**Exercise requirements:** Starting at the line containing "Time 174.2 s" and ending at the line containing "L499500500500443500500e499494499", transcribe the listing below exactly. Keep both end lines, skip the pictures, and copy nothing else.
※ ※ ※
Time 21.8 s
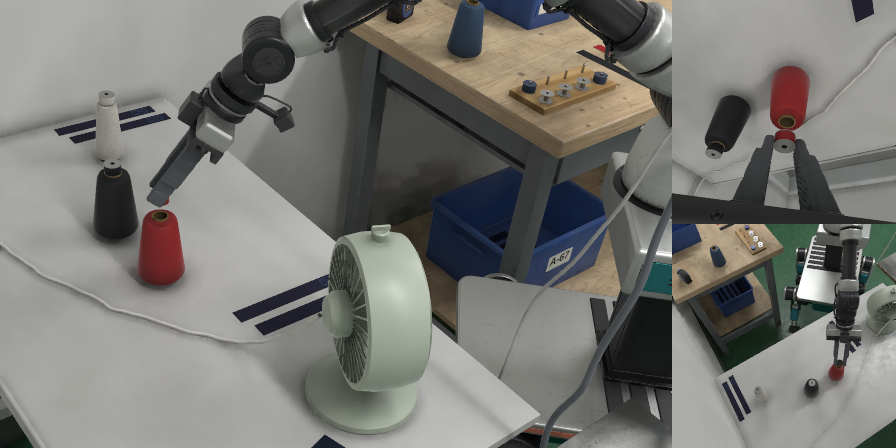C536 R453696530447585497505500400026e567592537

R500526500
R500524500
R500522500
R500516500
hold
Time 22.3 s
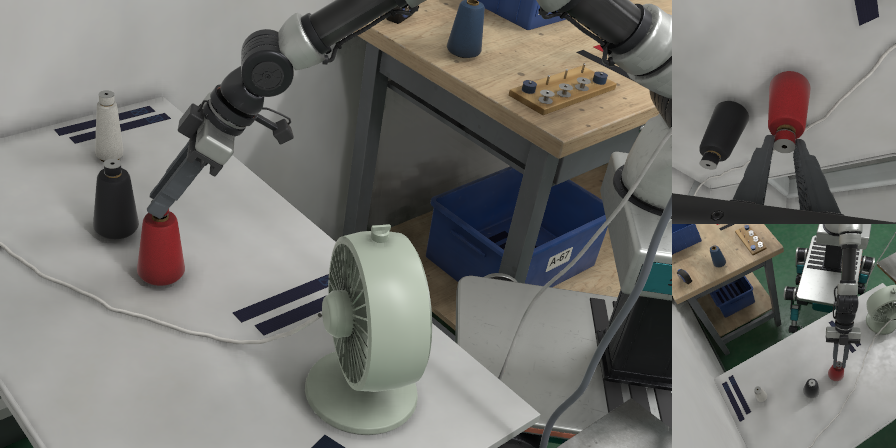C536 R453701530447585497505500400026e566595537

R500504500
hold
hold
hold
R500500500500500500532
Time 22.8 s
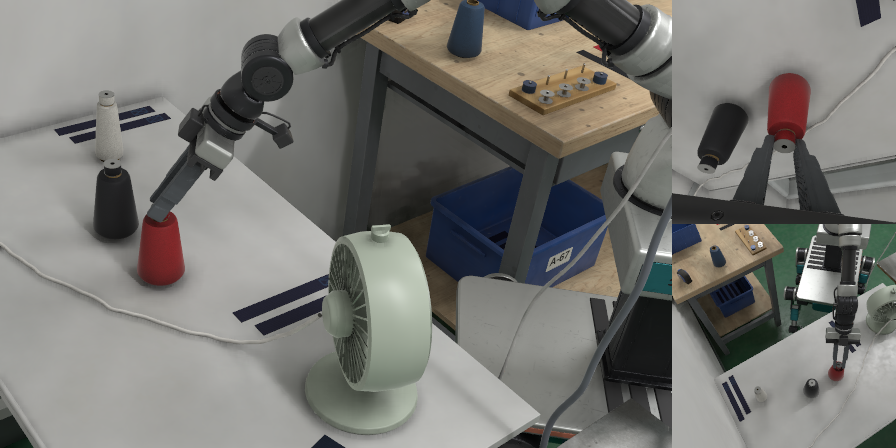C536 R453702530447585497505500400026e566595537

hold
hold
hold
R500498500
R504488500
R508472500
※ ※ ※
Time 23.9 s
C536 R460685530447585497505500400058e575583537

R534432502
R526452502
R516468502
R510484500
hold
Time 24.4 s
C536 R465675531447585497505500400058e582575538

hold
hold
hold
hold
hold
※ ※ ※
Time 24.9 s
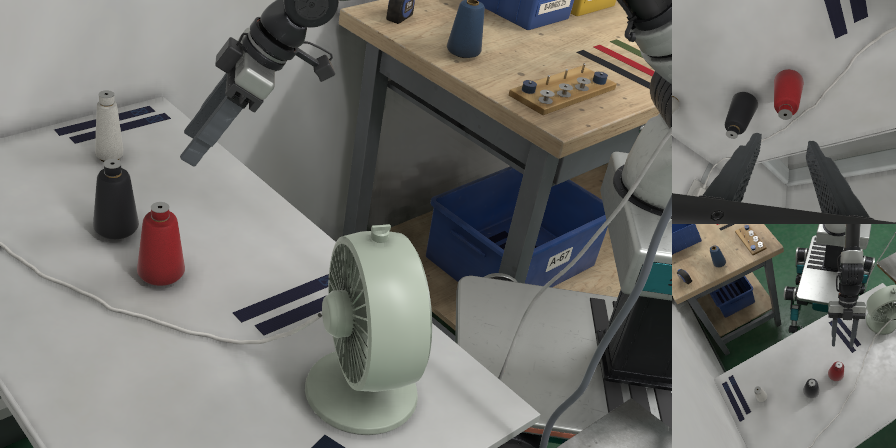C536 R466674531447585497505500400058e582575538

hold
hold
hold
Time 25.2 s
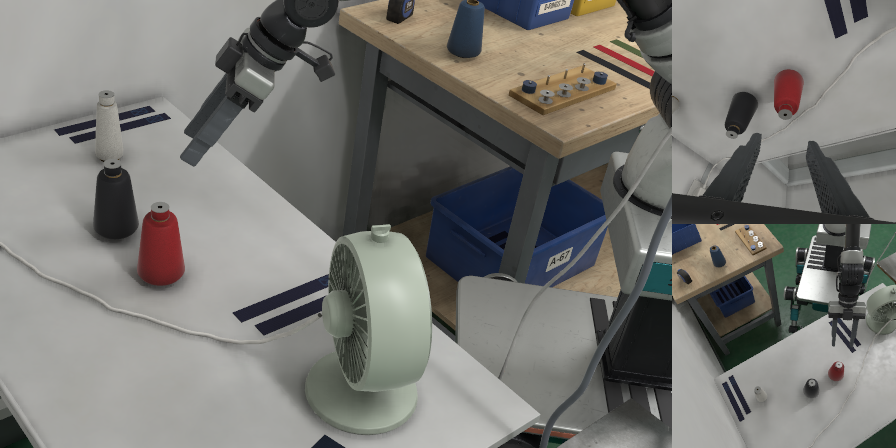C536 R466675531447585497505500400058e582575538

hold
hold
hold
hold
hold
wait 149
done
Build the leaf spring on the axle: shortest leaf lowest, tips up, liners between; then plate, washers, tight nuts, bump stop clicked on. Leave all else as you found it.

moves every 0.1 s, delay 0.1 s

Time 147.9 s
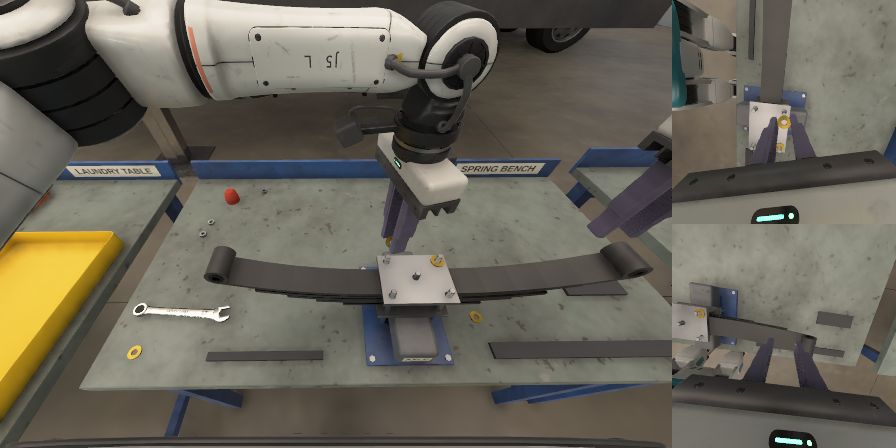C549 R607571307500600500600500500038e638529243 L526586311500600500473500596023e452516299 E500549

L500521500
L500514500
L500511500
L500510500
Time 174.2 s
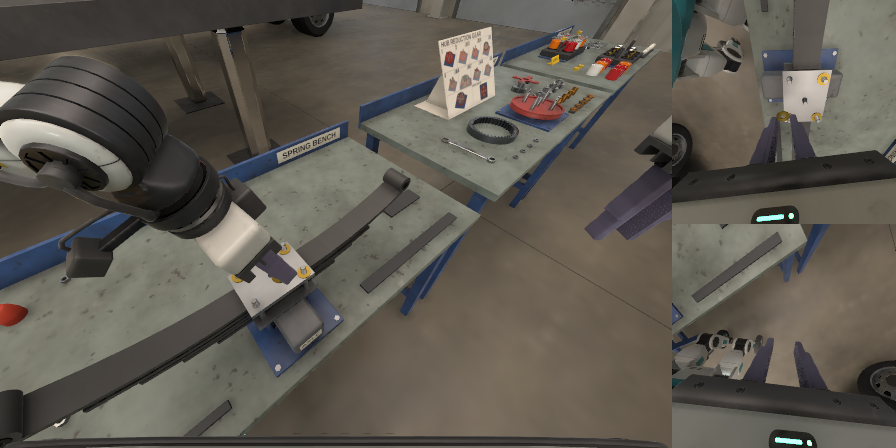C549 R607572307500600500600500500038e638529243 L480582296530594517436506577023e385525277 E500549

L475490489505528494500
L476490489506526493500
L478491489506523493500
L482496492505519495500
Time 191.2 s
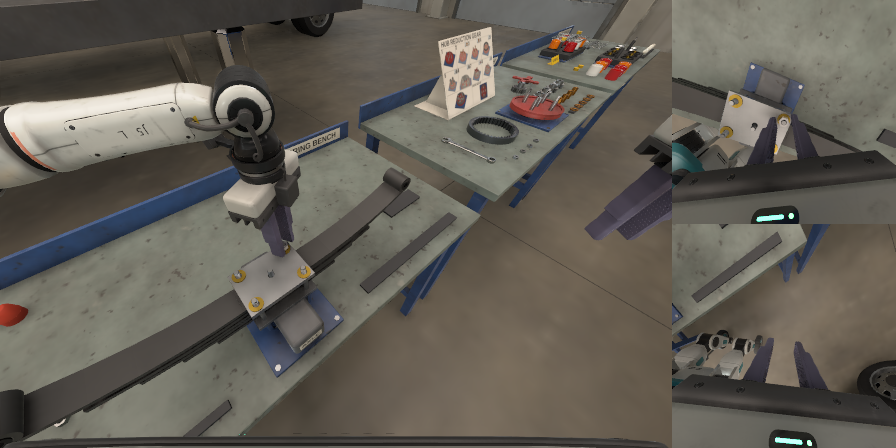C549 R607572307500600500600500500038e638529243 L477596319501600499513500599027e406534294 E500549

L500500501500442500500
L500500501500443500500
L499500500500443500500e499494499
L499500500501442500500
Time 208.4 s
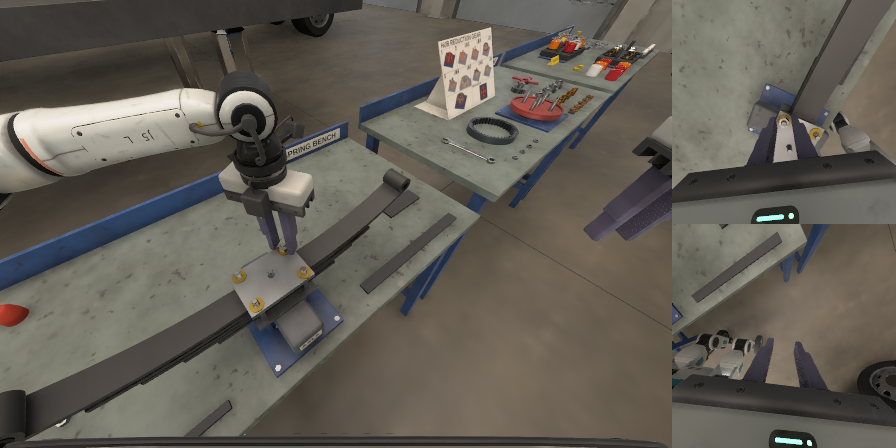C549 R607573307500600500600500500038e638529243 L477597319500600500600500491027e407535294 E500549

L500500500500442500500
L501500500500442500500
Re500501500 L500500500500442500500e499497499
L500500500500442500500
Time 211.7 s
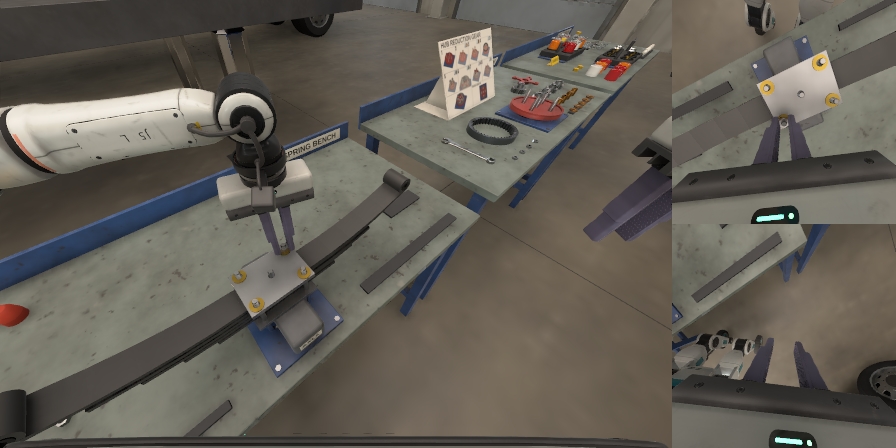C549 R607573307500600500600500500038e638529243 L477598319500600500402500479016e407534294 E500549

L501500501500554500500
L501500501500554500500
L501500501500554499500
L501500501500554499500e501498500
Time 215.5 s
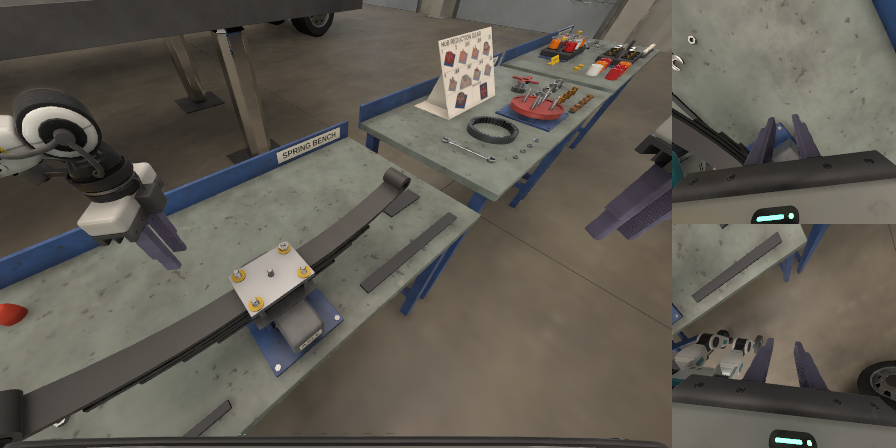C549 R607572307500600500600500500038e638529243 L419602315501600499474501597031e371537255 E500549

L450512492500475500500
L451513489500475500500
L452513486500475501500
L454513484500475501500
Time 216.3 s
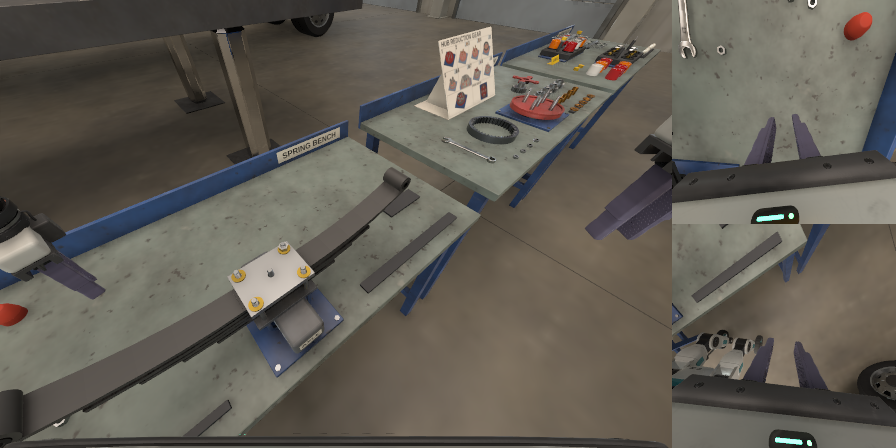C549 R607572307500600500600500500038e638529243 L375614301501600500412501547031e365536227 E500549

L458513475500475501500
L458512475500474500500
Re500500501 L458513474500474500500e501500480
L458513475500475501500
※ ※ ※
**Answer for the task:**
Time 174.2 s
C549 R607572307500600500600500500038e638529243 L480582296530594517436506577023e385525277 E500549

L475490489505528494500
L476490489506526493500
L478491489506523493500
L482496492505519495500
Time 191.2 s
C549 R607572307500600500600500500038e638529243 L477596319501600499513500599027e406534294 E500549

L500500501500442500500
L500500501500443500500
L499500500500443500500e499494499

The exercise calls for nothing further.